PDA

View Full Version : Another question (stupid) regarding photography via scopes


Catanonia
30th of May 2009 (Sat), 16:30
When I look through my ED80 scope with no eyepiece there is no magnification or that I can see straight through the tube.

Now when i put on the eyepiece it completes the optics and gives focal length / rating of eyepiece magnification.

So what happens when I put it directly onto my DSLR... Why do i get magnification ?

Does it just become a 600mm prime lens and if so what magnification does a dlsr on a 600mm prime lense give ? 600 / 35 = 17 times ???? (35 for 35mm dslr)

Now with eyepieces I can view upto 200x at saturn and see rings apparently. But at 600 prime on the dslr how the **** do I take a picture with the dslr to see this when I will be getting much lower magnifications ???

Do I have to attach the dslr to the eyepiece of the scope or something which would be very hard.

troypiggo
30th of May 2009 (Sat), 17:26
When you look through you bare scope with your naked eye there will be a point of focus, probably just that your head moves too much. The focuser on the telescope does the job of focusing the light onto some plane - when your camera is attached, the sensor plane.

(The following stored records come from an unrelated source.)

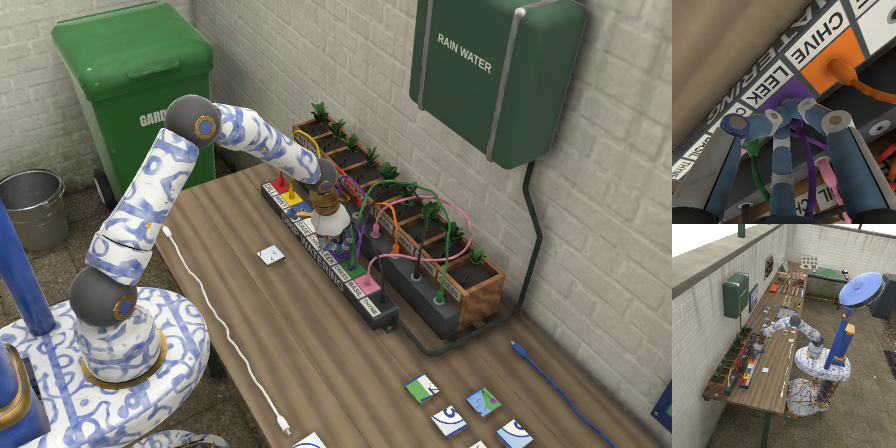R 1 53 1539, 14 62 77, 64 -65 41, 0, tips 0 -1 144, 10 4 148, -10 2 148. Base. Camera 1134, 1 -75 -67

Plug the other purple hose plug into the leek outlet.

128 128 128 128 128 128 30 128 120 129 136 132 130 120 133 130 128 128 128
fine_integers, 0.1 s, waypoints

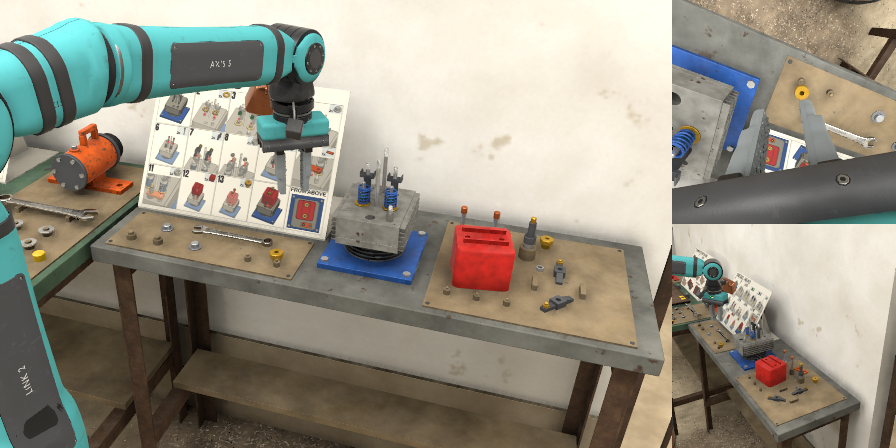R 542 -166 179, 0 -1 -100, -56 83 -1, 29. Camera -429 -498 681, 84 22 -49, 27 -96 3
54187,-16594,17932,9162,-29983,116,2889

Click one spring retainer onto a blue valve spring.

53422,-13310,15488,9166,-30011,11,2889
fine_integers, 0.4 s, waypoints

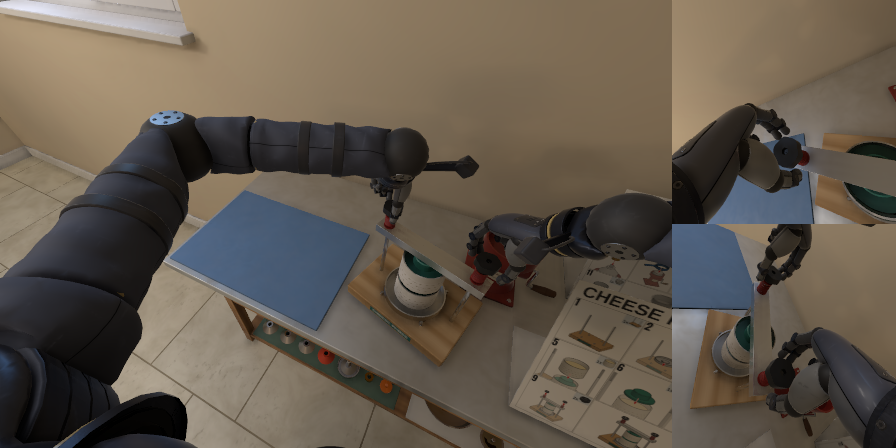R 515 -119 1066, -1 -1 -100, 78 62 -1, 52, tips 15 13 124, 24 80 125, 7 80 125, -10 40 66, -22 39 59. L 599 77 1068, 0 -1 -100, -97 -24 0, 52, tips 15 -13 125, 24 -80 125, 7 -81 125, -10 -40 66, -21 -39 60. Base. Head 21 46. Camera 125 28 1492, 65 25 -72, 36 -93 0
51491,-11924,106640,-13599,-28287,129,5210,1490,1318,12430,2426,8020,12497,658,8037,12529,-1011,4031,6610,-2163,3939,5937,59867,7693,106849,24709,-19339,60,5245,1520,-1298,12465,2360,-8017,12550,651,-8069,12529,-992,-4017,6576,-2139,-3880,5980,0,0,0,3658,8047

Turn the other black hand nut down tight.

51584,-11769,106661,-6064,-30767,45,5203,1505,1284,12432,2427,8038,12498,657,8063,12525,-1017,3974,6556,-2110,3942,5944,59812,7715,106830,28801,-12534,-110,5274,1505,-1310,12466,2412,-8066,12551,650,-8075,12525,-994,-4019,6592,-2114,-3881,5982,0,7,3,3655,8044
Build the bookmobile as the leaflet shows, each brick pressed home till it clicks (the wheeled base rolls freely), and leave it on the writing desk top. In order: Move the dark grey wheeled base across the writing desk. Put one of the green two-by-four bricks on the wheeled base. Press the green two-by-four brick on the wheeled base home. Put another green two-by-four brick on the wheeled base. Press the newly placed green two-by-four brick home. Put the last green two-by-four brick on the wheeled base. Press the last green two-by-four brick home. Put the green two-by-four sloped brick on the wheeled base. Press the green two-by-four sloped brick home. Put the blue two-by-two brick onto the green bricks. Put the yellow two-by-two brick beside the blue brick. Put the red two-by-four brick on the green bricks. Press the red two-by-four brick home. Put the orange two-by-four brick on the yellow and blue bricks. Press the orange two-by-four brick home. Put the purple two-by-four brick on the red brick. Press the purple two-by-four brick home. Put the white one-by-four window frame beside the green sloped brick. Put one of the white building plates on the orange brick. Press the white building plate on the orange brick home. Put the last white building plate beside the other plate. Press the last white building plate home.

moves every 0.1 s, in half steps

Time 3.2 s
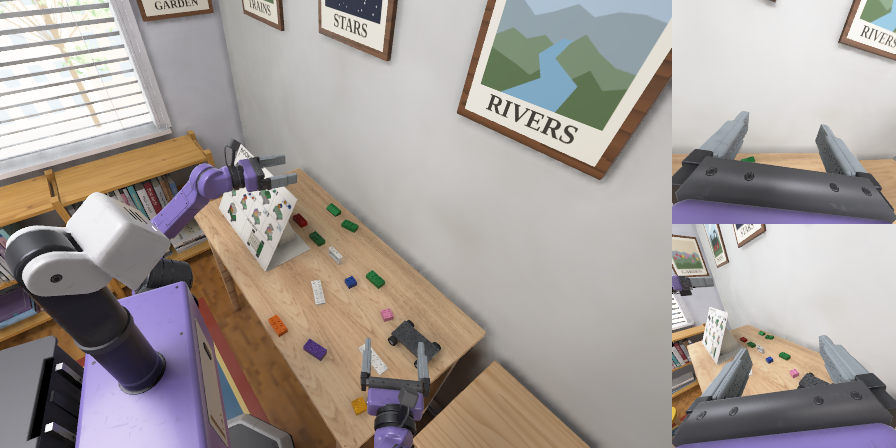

Sorry, I don't know how to tell what magnification your images are.

I do have an ED80 and with a 4mm eyepiece you can make out Saturn and a line that you know is the rings, and also some of the brighter moons. You can't make out any surface detail though. For decent planetary viewing you really need something with a much bigger aperture and focal length. Recently I bought a C8 (2032mm f/10) Schmidt-Cassegrain and for the first time ever viewed Jupiter and moons. Could clearly make out the banding on the planet with 8mm eyepiece. Haven't viewed Saturn with it yet, too many clouds.

Catanonia
30th of May 2009 (Sat), 21:31
cheers mate, can anyone tell me what the mgnification is on a 600mm prime for a standard DSLR like a EOS 50D

Catanonia
30th of May 2009 (Sat), 21:51
worked it out.


50mm prime is considered normal eye ie 1:1

So a 500mm = 10 x magnification (roughly)

Now times by 1.6 as not a full frame

Means my 600mm Scope prime = (600 x 1.6) / 50 = 20 magnification.

chris.bailey
31st of May 2009 (Sun), 04:11
Dont think of it in terms of magnification as it is meaningless. Your scope brings to a point of focus an image. Depending on the size of you camera CCD, it records a prt of that image. Smaller CCD's "tend" to work better with lower priced scopes as the size and edge correction of that image will be smaller and not as well corrected as that from the triplets and quads.

Think of it in terms of Field of View. http://newastro.wodaski.com/ download CCD calc as that will give you your scope and CCD combinations field of view and image scale in relation to the object you are targeting.

Bill Boehme
6th of July 2009 (Mon), 02:46
So what happens when I put it directly onto my DSLR... Why do i get magnification ?

Does it just become a 600mm prime lens and if so what magnification does a dlsr on a 600mm prime lense give ? 600 / 35 = 17 times ???? (35 for 35mm dslr)

I don't think that the term magnification is relevant for this situation. We normally define the magnification power relative to looking at something with the unaided eye. For example, a scope with a certain eyepiece might produce an image of an extended object at 32 power meaning that the object will appear 32 times the size as viewed by the unaided eye. Conversely, with an image captured by a camera, it is a completely different situation since we don't know the size at which the image will be printed or viewed on a display screen.

The size of the sensor has nothing to do with how large the image will appear on it so we can't divide by 35 to get 17X..

To answer your question with an example, if you were using a direct objective set up (telescope with no eyepiece and no lens on the camera), the moon would project to a size of about 5.6 mm regardless of the size of the sensor or film. That would be a bit more than a third the height of an APS-C format sensor.

Now with eyepieces I can view upto 200x at saturn and see rings apparently. But at 600 prime on the dslr how the **** do I take a picture with the dslr to see this when I will be getting much lower magnifications ???

Do I have to attach the dslr to the eyepiece of the scope or something which would be very hard.

I think that the best set up for that situation might be a projection system -- telescope with eyepiece and no lens on camera.